I am SHOOK at the progress I’ve made in the past 66 days. I feel like I’ve wasted so much time plateaued because of my stubborn mind convincing me that if I ate more, it would all be stored as fat. As it’s true I’ve gained a bit of fluff, I know that most of the 6ish pounds I’ve gained is from muscle because my strength in both compound lifts and isolation movements has gone up immensely. I went from curling 15s to 30s. I went from lunging 30s to 50s.

 

So let’s talk specifics. Here is what I’ve been doing differently that has gotten me results in the past 66 days:

 

  • I’VE INCREASED MY CALORIC INTAKE. For the past year, I’ve been continually eating 1,900-2,000 calories daily, which may be a lot for some people, but I still felt like I was restricting myself. And it turns out I was! I’m an extremely active person; I go to the gym 6 days a week, I walk to and from work, and am just always moving. According to my FitBit, most days I burn around 2,600 calories. So when I’m eating only 2,000 that’s already a 600-calorie deficit, which is not sustainable. And since I’ve been doing it for so long, my body adapted to it and basically went into starvation mode, holding on to all calories for dear life, ruining my metabolism. Theoretically, I could eat 2,600 calories and maintain my body weight because my caloric input and output would match. If you feel hungry, it’s because your body is low on calories SO EAT! I’ve been eating anywhere between 2,400-2,600 calories daily and my body and mind feel so good. You cannot build muscle if you’re not eating enough, my friends. This has made all the difference so far in 2019.

  • I’VE CUT OUT CARDIO. Of course cardio is important to maintain your heart health, but 10 minutes a few times a week seems to be perfect for me. I use it as a warm up, so things like LISS on the stair stepper or incline walk on the treadmilll get my heartrate up and ready to work. I used to only do cardio, so I understand the mindset of “I have to do cardio or I’ll gain weight”, but it’s just like the mental hurdle of eating more. Your body needs to use those calories to build and repair your muscles, which it can’t do if they’re being used as energy for your cardio sessions.

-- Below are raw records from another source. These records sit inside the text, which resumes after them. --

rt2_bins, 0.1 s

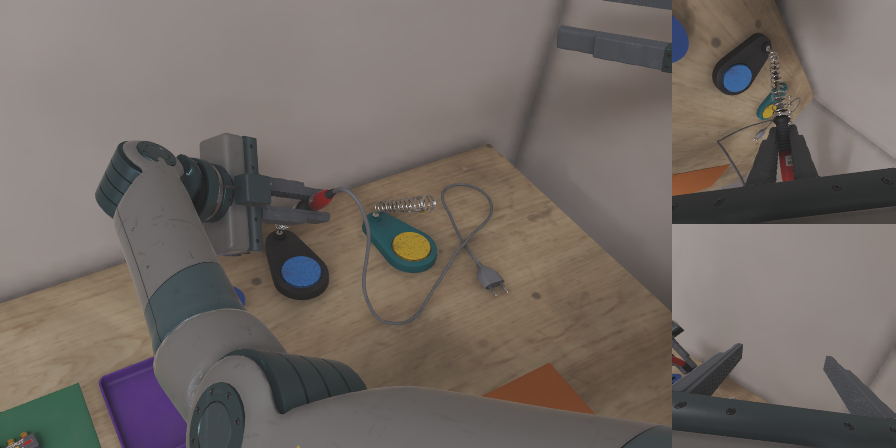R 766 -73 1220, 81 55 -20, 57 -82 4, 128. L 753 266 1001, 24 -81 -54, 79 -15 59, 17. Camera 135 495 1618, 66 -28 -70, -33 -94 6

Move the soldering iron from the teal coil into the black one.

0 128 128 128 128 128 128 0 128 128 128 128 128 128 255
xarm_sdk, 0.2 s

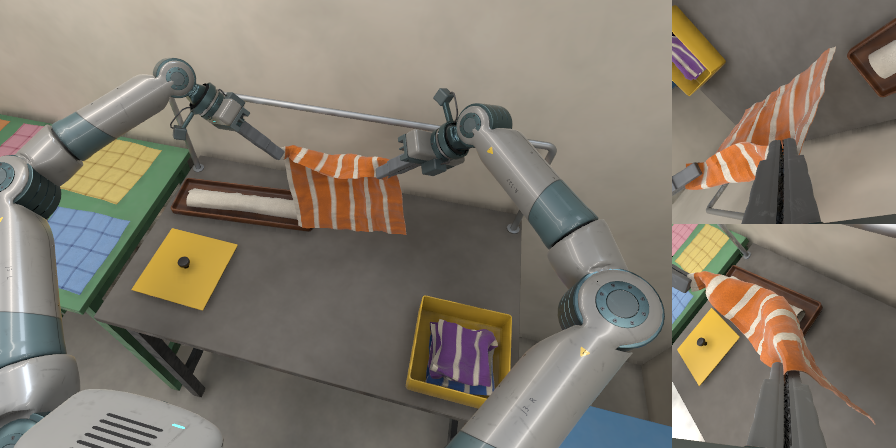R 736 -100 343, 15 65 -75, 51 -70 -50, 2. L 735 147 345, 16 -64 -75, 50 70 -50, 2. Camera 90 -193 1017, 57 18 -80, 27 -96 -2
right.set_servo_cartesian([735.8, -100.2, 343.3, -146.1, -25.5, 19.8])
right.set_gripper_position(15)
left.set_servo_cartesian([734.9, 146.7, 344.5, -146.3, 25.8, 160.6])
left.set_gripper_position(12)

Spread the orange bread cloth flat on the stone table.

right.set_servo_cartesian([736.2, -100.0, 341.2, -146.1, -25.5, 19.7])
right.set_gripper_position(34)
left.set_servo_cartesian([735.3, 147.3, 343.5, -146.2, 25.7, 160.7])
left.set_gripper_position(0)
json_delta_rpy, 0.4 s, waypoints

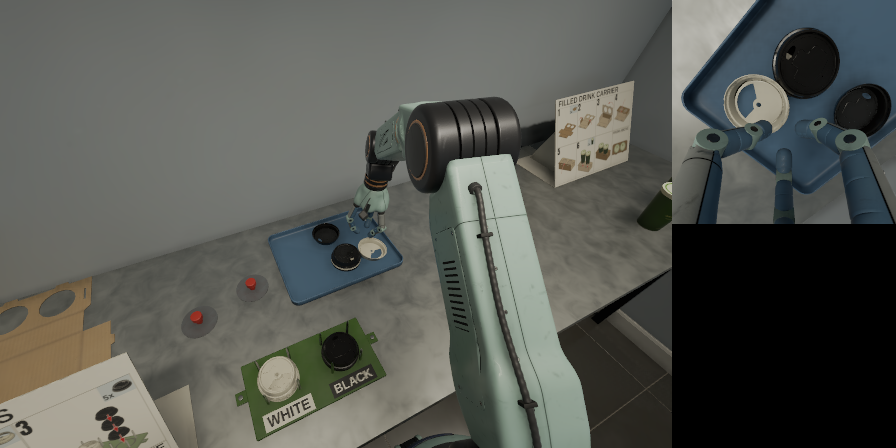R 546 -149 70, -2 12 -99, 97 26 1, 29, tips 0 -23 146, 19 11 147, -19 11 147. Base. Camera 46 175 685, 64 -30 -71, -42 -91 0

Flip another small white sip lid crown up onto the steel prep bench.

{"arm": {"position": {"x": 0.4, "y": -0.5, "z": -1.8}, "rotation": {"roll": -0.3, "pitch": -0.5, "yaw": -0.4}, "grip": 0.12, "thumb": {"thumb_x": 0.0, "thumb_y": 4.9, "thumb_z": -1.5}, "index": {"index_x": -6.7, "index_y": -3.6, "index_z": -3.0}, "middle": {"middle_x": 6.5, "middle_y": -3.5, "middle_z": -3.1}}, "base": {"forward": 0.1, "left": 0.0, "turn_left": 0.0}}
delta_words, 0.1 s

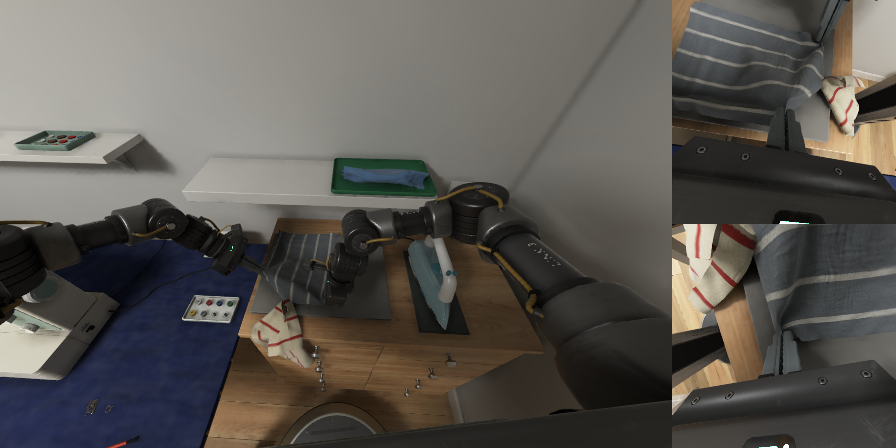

  • I LIFT HEAVY. And by heavy I mean if you can do 6-8 reps without making grunting noises you are lifting too light. I learned how to push myself to new heights and I am so damn proud of myself. Lifting is so addicting because now I just want to see how much more I can lift or how many extra reps I can do each week. Correct form is definitely the top priority, so if you’re just starting out, please focus on form. But I do want you to know that using 10 pound dumbbells is not going to get you big muscles.

  • I START EACH LIFT WITH 2 COMPOUND LIFTS. Compound lifts are usually done with barbells and are movements such as squats, deadlifts, hip thrusts, bench press, etc. and all variations of them. These exercises use more than one large muscle group so they get your heart rate up. These are staples exercises that must be done first and foremost. After 2-3 of these to begin each workout, I went on to more isolation, accessory movements. Stick to the basics, these exercises aren’t considered staples for nothing.

  • I TRAIN WITH PROGRESSIVE OVERLOAD. Each set I increase the resistance and decrease the number of reps. My last set is 2-4 reps only, but I push my weight.

 

Again, I want to stress the importance that food has played in my progress. I couldn’t lift heavier because I had little energy because I wasn’t eating enough. Shoutout to my gym friend, you honestly changed my life and I am so appreciative.

 

You hear it all the time, but if you want to get strong you have to eat and you have to train hard. You need to push yourself. Change will not happen by continually using the same weight and reps. The mental hurdle is a huge one to jump, but once you do it, you will realize how good you feel. I promise. There is nothing wrong with hiring a personal trainer, coach, or nutritionist for help. As humans, we are wired to be stubborn as hell, but having someone qualified to tell you what to do might just be the push you need.